3. 場 (ba) – the place or situation
An important role in choosing the most suitable linguistic register is also played by the place or situation you are in. For example, you might be talking with your boss but maybe you are at an 居酒屋 (izakaya – tavern) – well, in this case you are allowed to adopt a less formal style.
4. 内容 (naiyō) – the content of your message
The last factor you need to take into account before opening your mouth is the content or better stated, the message you want to convey. What are you talking about? And most importantly… to what extent will your utterance affect the other person personally?
Considering the four elements above will help you to ‘calibrate’ your language and choose the right style when you speak.
How it works in practice…
Let’s now look at some concrete examples to demonstrate the role these four elements play in the way people communicate in Japanese. In the translation of the examples, I’ll try to give you an idea of the impression those utterances would provoke in your listener.
自分 (jibun – yourself) —— 学生 (gakusei – student)
相手 (aite – other person) —— 親しい後輩 (shitashii kōhai – younger schoolmate you are on intimate terms with)
場 (ba – place) —— 大学の食堂 (daigaku no shokudō – university cafeteria)
内容 (naiyō – content) —— 漢字の意味を教えてもらう (kanji no imi o oshiete morau – ask him or her to tell you the meaning of a kanji)
A: Sumimasen, kono kanji no imi o oshiete moraemasu ka?
A: Excuse me, could you tell me what is the meaning of this kanji, please?
A: Gomen. Warui n dakedo, kono kanji no imi o oshiete kurenai?
A: Sorry for asking… can you tell me what this kanji means?
The example on the left is considered a bad example because the underlined expressions could only be used if we were talking to a 先輩 (senpai – a senior schoolmate).
On the other hand, the expressions used in the other example is more appropriate to the type of partner we are addressing , i.e. an older schoolmate we don’t need to be too formal with.

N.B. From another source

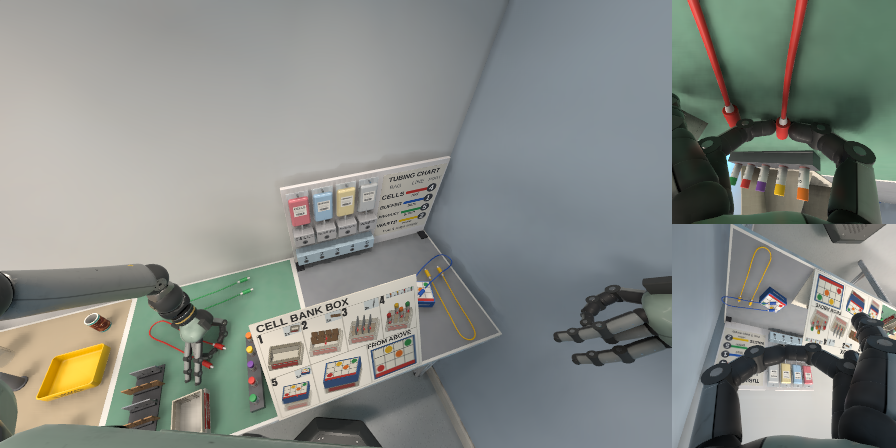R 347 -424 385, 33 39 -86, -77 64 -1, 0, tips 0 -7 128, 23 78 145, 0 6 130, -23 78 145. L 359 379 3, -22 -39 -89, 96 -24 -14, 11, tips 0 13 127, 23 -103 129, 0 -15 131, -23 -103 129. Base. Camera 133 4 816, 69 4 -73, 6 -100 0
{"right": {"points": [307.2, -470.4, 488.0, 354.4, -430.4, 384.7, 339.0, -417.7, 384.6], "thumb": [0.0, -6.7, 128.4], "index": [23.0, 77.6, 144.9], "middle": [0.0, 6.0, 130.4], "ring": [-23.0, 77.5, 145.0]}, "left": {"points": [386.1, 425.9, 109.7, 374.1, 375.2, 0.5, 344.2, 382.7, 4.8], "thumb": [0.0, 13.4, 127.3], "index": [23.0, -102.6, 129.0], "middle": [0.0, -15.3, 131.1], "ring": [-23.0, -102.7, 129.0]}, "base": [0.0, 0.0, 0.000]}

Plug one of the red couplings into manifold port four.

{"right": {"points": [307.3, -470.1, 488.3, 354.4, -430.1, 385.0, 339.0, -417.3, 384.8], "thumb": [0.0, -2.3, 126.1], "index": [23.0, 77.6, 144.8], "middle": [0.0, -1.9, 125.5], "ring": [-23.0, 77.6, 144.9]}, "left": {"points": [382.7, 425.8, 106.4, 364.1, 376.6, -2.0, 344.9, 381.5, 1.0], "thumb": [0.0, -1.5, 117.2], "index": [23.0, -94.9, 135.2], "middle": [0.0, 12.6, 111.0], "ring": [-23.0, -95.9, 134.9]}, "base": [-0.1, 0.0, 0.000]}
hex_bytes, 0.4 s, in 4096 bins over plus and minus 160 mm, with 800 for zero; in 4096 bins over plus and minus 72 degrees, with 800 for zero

自分 (jibun – yourself) —— 大学院生 (daigakuinsei – PhD student)
相手 (aite – other person) —— 親しい先生 (shitashii sensei – teacher you are on intimate terms with)
場 (ba – place) —— 居酒屋 (izakaya – tavern)
内容 (naiyō – content) —— 醤油を取ってもらう (shōyu o totte morau – ask him to pass you the soy sauce)
A: Sensei, mōshiwake gozaimasen. Sochira ni arimasu shōyu o totte itadakenai deshō ka?
A: Teacher, I am terribly sorry. Would you please pass me the soy sauce which is over there?
A: Sensei, sumimasen. Soko no shōyu o totte moraemasu ka?
A: Teacher, excuse me. Could pass me that soy sauce, please?
Given that you’re speaking to your teacher, you might think you need to be extremely polite. However, if you fail to take into account the place (ba) and the content of your message (naiyō) – in this case a very trivial one – you would end up choosing a register which is not suitable for that particular situation.
That’s exactly what happens in the example on the left, where that exaggeratedly polite tone would sound awkward and ‘out of place’ to the ears of your teacher.
My experience in Japan
In every language you can express yourself in a more or less formal way. Japanese, however, has several styles (an informal and a formal one, which in turn is divided into three levels) and the range of options you have to express exactly the same thing is much broader.
I still remember when I first set foot in Japan.
In my Japanese language course at university back in Italy I had only learned the standard style (the one using desu and -masu, so to speak), so when I heard Japanese students in my dorm talking to each other, I had the impression they were speaking a totally different language!
“So what have I been studying for the last four years?” – was the question that popped up in my head. Basically, I couldn’t understand anything of what they were saying, because they were speaking in an informal register I was not familiar with.
The same thing happened when I was working for a Japanese company as a designer. I used to find it very hard to understand when my colleagues used keigo (the honorific language) with our clients. And that is also the way people speak to you as a customer in a shop.
It took a lot of practice and a deliberate effort before I could feel more at ease with the different registers.
In Japanese – more than in English – it is very important to take into account a few factors that influence the way people communicate. In this post I refer to these factors as ‘the four pillars of communicating in Japanese’, namely ‘yourself’ (jibun), ‘the person you’re talking to’ (aite), ‘the place or situation’ (ba) and ‘the content of your message’ (naiyō).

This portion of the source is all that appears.